Inferring evolutionary trajectories from ADK to extant C. sativa karyotype
Chromosome structure can help understand phylogenomic relationship. In homologous gene dot-plots, orthologous correspondence between AK7 (ADK6) and Cs10, 11, 12 (Fig. 3d) suggested that one paracentric inversion is common to Cs10 and Cs 11, from Cs-G1 and Cs-G2, respectively, but not in chromosome Cs12 from Cs-G3. It suggested that Cs-G1 and Cs-G2 are not directly diverged from ADK, but share a common ancestor with one paracentric inversion as compared to ADK6.
The formation process of the three sub-genomes and C. sativa genomes can occur as follows: ancestral diploid of C. sativa differentiate into species A and B firstly, then species A differentiate into species C and D after one paracentric inversion occurred in ADK6 (Fig. 5). Cross-over between ADK6 and ADK7 near one telomere of each chromosome in species C, resulting in chromosome end–end joining (EEJ) to produce ADK6/7 and formation of a satellite chromosome of two telomeres and little DNA. ADK5 in species D experienced one paracentric inversion independently (Fig. 3c and 5). Cross-over between ADK3 and ADK4 in species B, which experienced one translocation, resulting in reciprocal translocation of arms (RTA) to produce ADK3/4 and ADK4/3, which experienced one pericentric inversion (Fig. 3j, k and 5). RTA between ADK5 and ADK7 in species B occurred to produce ADK5/7 and ADK7/5 (Fig. 3j and 5). The crossing-over positions between chromosomes (ADK5, 7) are respectively between gene AL489681 (Corresponding C. sativa ortholog: Csa20g058860.1) and AL351869 (Csa02g002270.1) in ADK5 (the region where the centromere of ADK5 is located), and that between gene AL494932 (Csa20g041660.1) and AL494934 (Csa02g033470.1) in ADK7 (the region where the centromere of ADK7 is located). An initial hybridization event between species C (Cs-G1) and D (Cs-G2), resulting in a tetraploid genome, followed by an additional hybridization event between the tetraploid genome and species B (Cs-G3), eventually forming the extant hexaploid genome of C. sativa [19] (Fig. 5).

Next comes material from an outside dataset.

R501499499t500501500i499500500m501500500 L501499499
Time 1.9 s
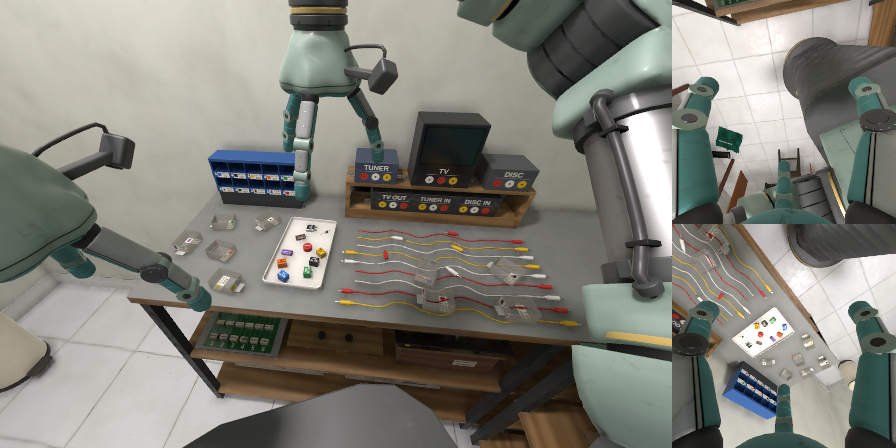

During the formation of the karyotype of C. sativa, 14 chromosomes of C. sativa inherited the chromosome structures of ADK ones. While one paracentric inversion occurred in Cs-G2 to produce one new chromosome, two RTAs occurred in Cs-G3 with one translocation and pericentric inversion to produce four new chromosomes. EEJ occurred in Cs-G1 to produce one new chromosome and one satellite chromosome. The loss of the satellite chromosomes resulted in the chromosome number reduction from 21 to 20.